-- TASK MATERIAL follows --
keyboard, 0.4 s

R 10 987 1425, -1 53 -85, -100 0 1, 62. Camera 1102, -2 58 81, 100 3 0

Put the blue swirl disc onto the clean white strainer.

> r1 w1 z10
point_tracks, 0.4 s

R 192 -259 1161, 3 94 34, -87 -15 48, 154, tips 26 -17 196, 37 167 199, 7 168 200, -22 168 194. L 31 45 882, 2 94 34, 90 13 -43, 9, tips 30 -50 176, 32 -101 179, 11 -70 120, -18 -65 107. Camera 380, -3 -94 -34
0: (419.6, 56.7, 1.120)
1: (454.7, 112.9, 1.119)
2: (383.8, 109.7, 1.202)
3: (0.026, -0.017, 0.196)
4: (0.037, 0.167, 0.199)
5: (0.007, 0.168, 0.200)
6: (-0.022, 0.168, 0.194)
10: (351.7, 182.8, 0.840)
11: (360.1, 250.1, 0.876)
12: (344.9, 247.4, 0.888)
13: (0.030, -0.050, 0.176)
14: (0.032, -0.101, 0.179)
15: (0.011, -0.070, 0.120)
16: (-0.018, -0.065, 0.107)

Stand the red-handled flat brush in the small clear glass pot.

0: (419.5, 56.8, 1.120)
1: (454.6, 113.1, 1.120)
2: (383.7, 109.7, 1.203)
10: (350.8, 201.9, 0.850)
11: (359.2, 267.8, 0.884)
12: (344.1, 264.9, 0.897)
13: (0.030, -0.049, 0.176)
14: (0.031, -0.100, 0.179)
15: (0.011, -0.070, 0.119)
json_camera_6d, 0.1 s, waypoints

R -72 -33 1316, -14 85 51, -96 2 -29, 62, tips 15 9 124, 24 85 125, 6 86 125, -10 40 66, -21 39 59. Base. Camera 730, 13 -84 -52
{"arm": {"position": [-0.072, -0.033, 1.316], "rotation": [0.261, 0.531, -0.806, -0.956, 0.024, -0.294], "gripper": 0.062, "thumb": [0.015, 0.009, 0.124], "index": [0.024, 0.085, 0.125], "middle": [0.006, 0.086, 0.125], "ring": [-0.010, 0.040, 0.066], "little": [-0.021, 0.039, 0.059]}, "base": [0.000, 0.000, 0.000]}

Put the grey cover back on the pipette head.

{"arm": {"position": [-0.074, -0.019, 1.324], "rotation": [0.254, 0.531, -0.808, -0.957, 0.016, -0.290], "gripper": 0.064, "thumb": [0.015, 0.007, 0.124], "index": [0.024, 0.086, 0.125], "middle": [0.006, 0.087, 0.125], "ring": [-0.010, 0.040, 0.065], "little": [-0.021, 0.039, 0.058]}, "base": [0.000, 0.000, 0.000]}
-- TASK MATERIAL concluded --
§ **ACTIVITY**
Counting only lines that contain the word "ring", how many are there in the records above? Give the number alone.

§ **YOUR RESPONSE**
2